- A suspected China-nexus cyber campaign named Operation DragonReturn is targeting Indian taxpayers and financial professionals with sophisticated phishing emails.
- The attack uses fake tax department documents to deploy a multi-stage malware, including the DCRat remote access trojan, designed for data theft and long-term system access.
- Infrastructure analysis and tactical overlaps link the campaign to ChinaNet and the known Chinese cybercrime group Silver Fox.
- Separately, two other campaigns are distributing the ValleyRAT malware via fake software installers and phishing emails targeting Chinese- and Japanese-speaking users.

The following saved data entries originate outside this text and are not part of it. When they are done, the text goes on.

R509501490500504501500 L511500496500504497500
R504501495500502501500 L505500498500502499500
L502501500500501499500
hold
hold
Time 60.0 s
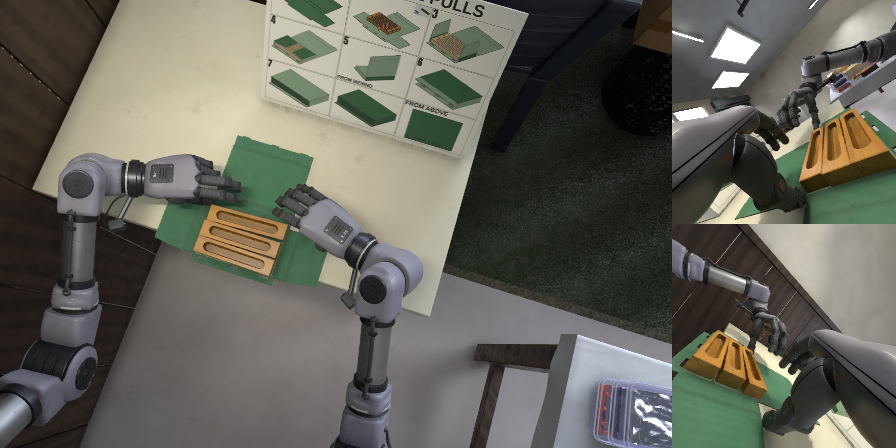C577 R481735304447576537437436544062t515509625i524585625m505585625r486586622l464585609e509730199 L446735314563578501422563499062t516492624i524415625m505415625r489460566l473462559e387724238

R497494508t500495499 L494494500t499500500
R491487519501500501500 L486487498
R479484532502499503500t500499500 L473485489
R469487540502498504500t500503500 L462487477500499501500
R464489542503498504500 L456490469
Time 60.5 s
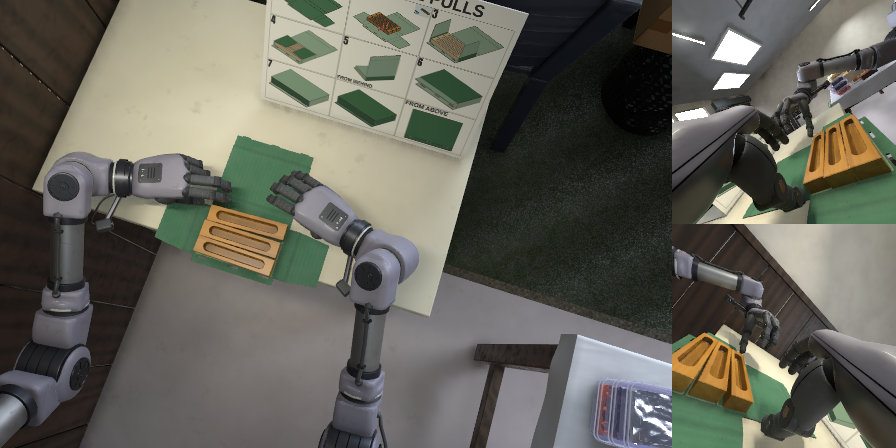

A suspected China-aligned cyber espionage campaign, first observed on May 18, 2026, is precisely targeting Indian taxpayers and corporate finance teams during the tax filing season. Dubbed Operation DragonReturn by Seqrite Labs, the operation uses spear-phishing emails impersonating India’s Income Tax Department to deliver a remote access trojan.
The sophisticated attack begins with a malicious link embedded in a PDF, leading to a bogus tax department landing page. Consequently, users are tricked into downloading a malicious ZIP archive that sideloads a payload, establishing persistence as a Windows service named MixedSvc. Researchers noted the campaign is “not opportunistic – the precision of the lure document, the use of real legal citations, bilingual content, and active payload rotation indicate a deliberate, resourced, and sustained threat operation focused exclusively on the Indian taxpayer ecosystem,” as detailed in their report.
The final payload includes a .NET loader that disables security scans and deploys DCRat, while a second module exfiltrates data to a remote server. However, the campaign’s infrastructure, including IPs from ChinaNet and a Chinese-language server panel, strongly suggests a China-nexus threat actor. Meanwhile, security firm LevelBlue said it detected separate campaigns spreading ValleyRAT using fake installers and phishing emails.
These parallel attacks employ techniques like PoolParty Variant 7 for injection, which has been previously linked to the SADBRIDGE loader described by Elastic Security Labs. Furthermore, Cybereason researcher Hajime Takai noted the commonalities suggest these campaigns may originate from the same threat actor group.